Moundville Archaeological Site

Moundville Archaeological Site

A view of the site from the top of Mound B looking toward Mound A and the plaza.
Location 634 Mound State Parkway
Moundville, Alabama, USA
Nearest city Tuscaloosa
Coordinates 33°0′16.81″N 87°37′51.85″W / 33.0046694°N 87.6310694°W / 33.0046694; -87.6310694Coordinates: 33°0′16.81″N 87°37′51.85″W / 33.0046694°N 87.6310694°W / 33.0046694; -87.6310694
NRHP Reference # 66000149
Significant dates
Added to NRHP October 15, 1966[1]
Designated NHL July 19, 1964 [2]

Moundville Archaeological Site, also known as the Moundville Archaeological Park, is a Mississippian culture site on the Black Warrior River in Hale County, near the city of Tuscaloosa, Alabama.[3] Extensive archaeological investigation has shown that the site was the political and ceremonial center of a regionally organized Mississippian culture chiefdom polity between the 11th and 16th centuries. The archaeological park portion of the site is administered by the University of Alabama Museums and encompasses 185 acres (75 ha), consisting of 29 platform mounds around a rectangular plaza.[3]

The site was declared a National Historic Landmark in 1964 and was added to the National Register of Historic Places in 1966.[2]

Moundville is the second-largest site in the United States of the classic Middle Mississippian era, after Cahokia in Illinois. The culture was expressed in villages and chiefdoms throughout the central Mississippi River Valley, the lower Ohio River Valley, and most of the Mid-South area, including Kentucky, Tennessee, Alabama, and Mississippi as the core of the classic Mississippian culture area.[4] The park contains a museum and an archaeological laboratory.

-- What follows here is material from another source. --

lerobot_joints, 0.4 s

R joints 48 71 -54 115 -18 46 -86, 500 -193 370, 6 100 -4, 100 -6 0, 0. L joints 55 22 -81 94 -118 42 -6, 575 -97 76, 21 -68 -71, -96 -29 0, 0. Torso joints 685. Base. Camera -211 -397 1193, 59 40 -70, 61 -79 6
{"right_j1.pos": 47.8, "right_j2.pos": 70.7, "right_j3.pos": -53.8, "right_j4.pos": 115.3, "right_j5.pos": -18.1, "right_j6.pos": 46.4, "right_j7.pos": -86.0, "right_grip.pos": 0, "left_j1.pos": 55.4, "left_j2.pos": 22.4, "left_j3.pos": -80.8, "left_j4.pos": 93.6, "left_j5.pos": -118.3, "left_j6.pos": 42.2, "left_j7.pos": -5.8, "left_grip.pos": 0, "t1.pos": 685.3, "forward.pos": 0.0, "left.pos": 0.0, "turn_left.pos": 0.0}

Bottle Creek Indian Mounds, located on an island north of Mobile, is another major Mississippian site in Alabama on the Gulf Coast. It has also been designated as an NHL.

History

Moundville was mentioned by E. G. Squier and Edwin Hamilton Davis in their work, "Ancient Monuments of the Mississippi Valley" (c1848). Later in the century, Nathaniel Thomas Lupton created a fairly accurate map of the site.

Very little work was conducted at Moundville by the Bureau of Ethnology’s Division of Mound Exploration, partly because the landowner imposed a fee. The first significant archaeological investigations were conducted by Clarence Bloomfield Moore, a lawyer from Philadelphia. He dug extensively at Moundville in 1906 and his extensive records of his excavation have been of use to modern archaeologists. Unfortunately, the site was looted extensively over the next two decades.

In the mid-1920’s concerned citizens, including Walter B. Jones (geologist) (after whom the site’s museum is named) had begun a concerted effort to save the site. With the help of the Alabama Museum of Natural History, the land containing the mounds was slowly purchased. By 1933 the site had officially become known as Mound State Park, but the park was not developed until 1938. The Civilian Conservation Corps was brought in to stabilize the mounds against erosion. They also constructed roads and buildings for the site. The name of the park was changed to Mound State Monument and was open to the public in 1939.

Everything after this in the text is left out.